The players can achieve $15/16$ win probability, which is optimal.
Associate the 15 players with nonzero vectors in $\mathbb{Z}_2^4$ like $(0,1,1,1)$. Let $S$ be the sum (entry-wise XOR, or Nim sum) of the players with black hats. Each player doesn't know $S$ because they don't know their own hat color, but they know the two possible values of $S$ depending on their hat color.
The players' strategy is to bet that $S$ is nonzero.
If one choice of your hat color would make $S$ be zero, guess the other one. Otherwise, remain silent.
We show that the players win exactly if $S$ is nonzero. This happens $15/16$ of the time, since flipping the presence of any of hats $(1,0,0,0), (0,1,0,0), (0,0,1,0), (0,0,0,1)$ flips the corresponding entry of $S$, so $1$ of their $16$ joint settings makes the $S$ be $0$.

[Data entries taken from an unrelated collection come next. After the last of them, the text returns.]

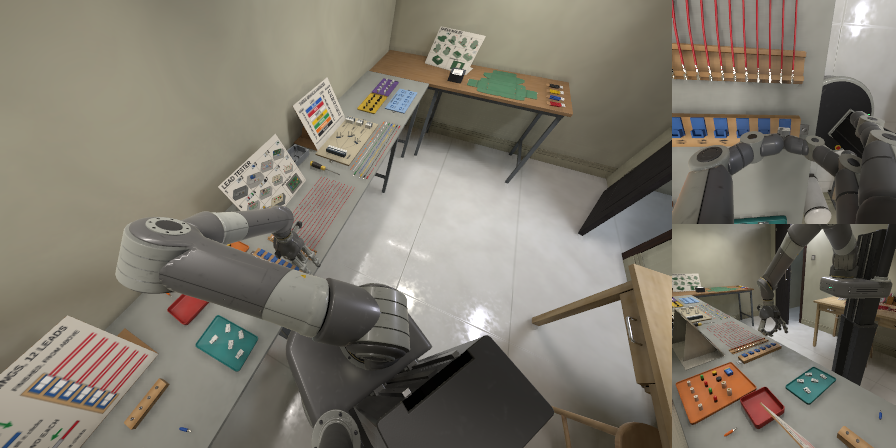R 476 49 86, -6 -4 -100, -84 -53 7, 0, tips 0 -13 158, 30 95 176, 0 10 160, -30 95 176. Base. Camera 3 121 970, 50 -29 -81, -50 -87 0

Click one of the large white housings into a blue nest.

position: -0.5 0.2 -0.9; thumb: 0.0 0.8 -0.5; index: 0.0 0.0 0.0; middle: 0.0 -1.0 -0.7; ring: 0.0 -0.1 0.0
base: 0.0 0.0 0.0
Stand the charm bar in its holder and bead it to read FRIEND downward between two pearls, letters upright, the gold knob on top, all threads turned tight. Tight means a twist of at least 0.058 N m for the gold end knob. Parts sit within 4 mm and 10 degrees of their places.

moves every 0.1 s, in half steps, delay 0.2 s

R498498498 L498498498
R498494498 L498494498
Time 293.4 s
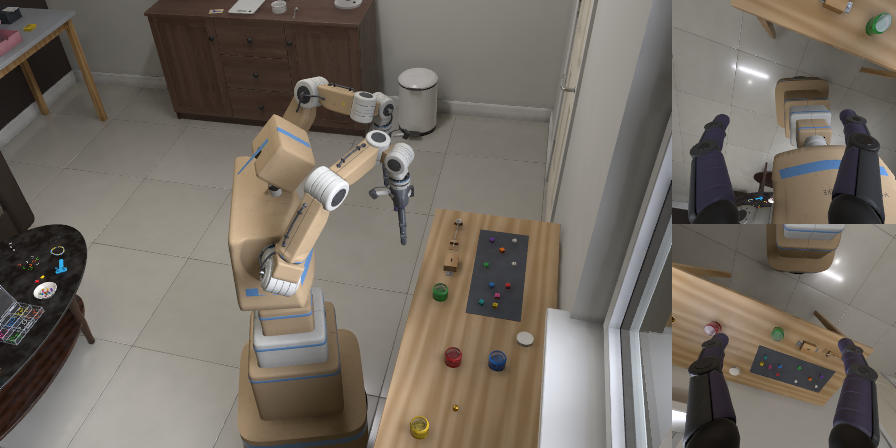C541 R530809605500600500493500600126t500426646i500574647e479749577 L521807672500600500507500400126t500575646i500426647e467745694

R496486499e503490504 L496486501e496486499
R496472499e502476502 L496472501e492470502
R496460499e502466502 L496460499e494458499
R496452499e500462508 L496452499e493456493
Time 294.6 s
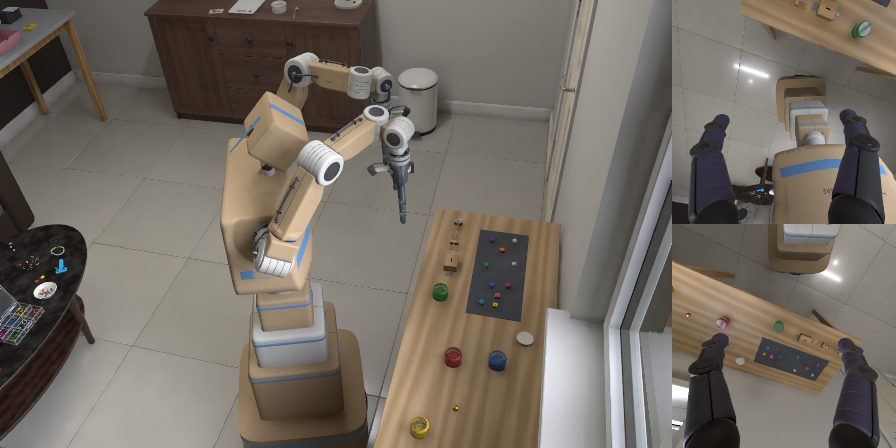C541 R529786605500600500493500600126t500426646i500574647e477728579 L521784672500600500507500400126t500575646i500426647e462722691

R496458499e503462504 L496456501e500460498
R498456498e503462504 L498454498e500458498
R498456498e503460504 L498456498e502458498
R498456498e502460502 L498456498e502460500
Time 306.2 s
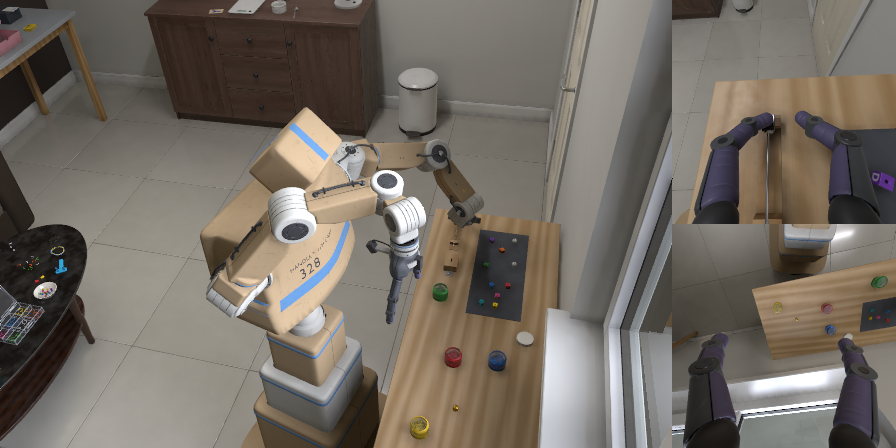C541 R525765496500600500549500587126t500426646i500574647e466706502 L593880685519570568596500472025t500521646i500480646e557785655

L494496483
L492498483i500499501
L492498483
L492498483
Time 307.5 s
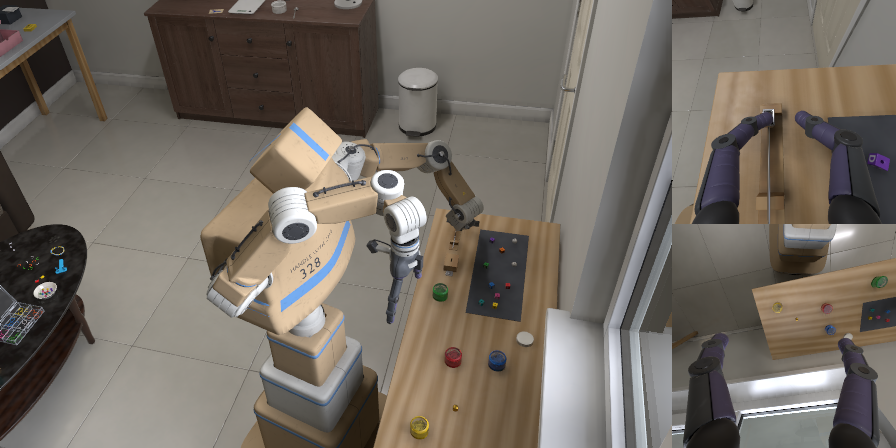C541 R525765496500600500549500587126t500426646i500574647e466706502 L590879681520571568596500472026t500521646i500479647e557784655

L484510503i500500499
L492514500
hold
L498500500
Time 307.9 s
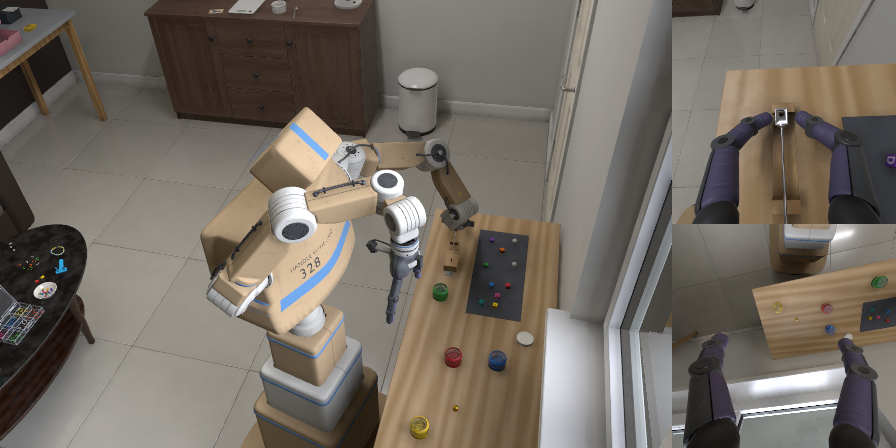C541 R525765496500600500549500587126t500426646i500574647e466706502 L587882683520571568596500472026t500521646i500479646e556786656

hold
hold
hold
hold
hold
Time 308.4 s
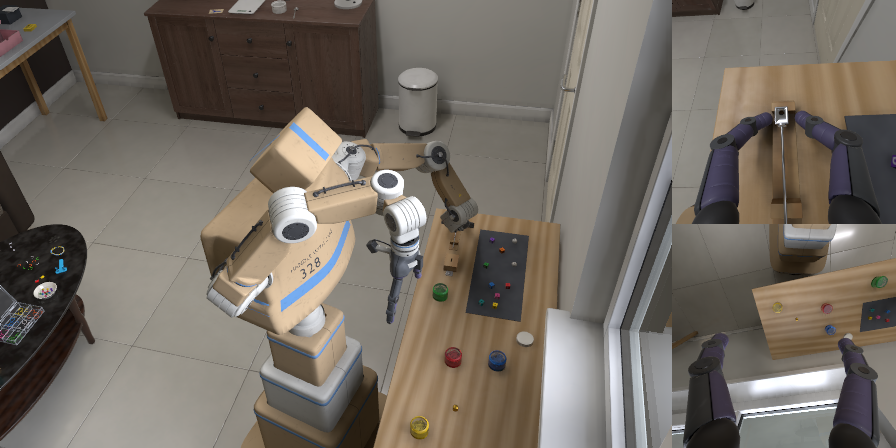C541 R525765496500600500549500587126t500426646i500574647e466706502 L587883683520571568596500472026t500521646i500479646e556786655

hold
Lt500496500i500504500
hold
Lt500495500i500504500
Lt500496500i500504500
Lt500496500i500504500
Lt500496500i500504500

Proof: The two possible values of $S$ from a player's perspective differ by their own vector. If $S$ equals some nonzero vector $v$, the player $v$ will guess the correct hat color, since the alternative would change the sum by $v$, making it $0$. All other players will remain silent, since their possible sums are $S$ and $S+w$ for $w\neq v$, which cannot be $0$. So, the players win.
If $S=0$, everyone guesses the wrong color. (As is common in hat guessing problems, you want the "wrong" case to be as wrong as possible to balance out the expectation.)
A win probability of $15/16$ is optimal. For any player who guesses, they have an equal probability of getting their hat color right of wrong. So, by linearity of expectation, the expected number of right guesses minus wrong guesses is $0$. Since a win requires at least $1$ right guess and no wrong guesses (difference $+1$), and a loss has at worst a wrong for each player difference $-15$), we must have at least $1$ loss per $15$ wins, so at most $15/16$ win probability.
This all generalizes when the number of players $N$ is of the form $2^k-1$. If it's not, the players can pretend it is by ignoring some number of the players, which gives win probability $1-\frac{1}{2^k}$ where $2^k$ is the largest power of $2$ with $2^k-1\leq N$. I don't know if this is optimal though.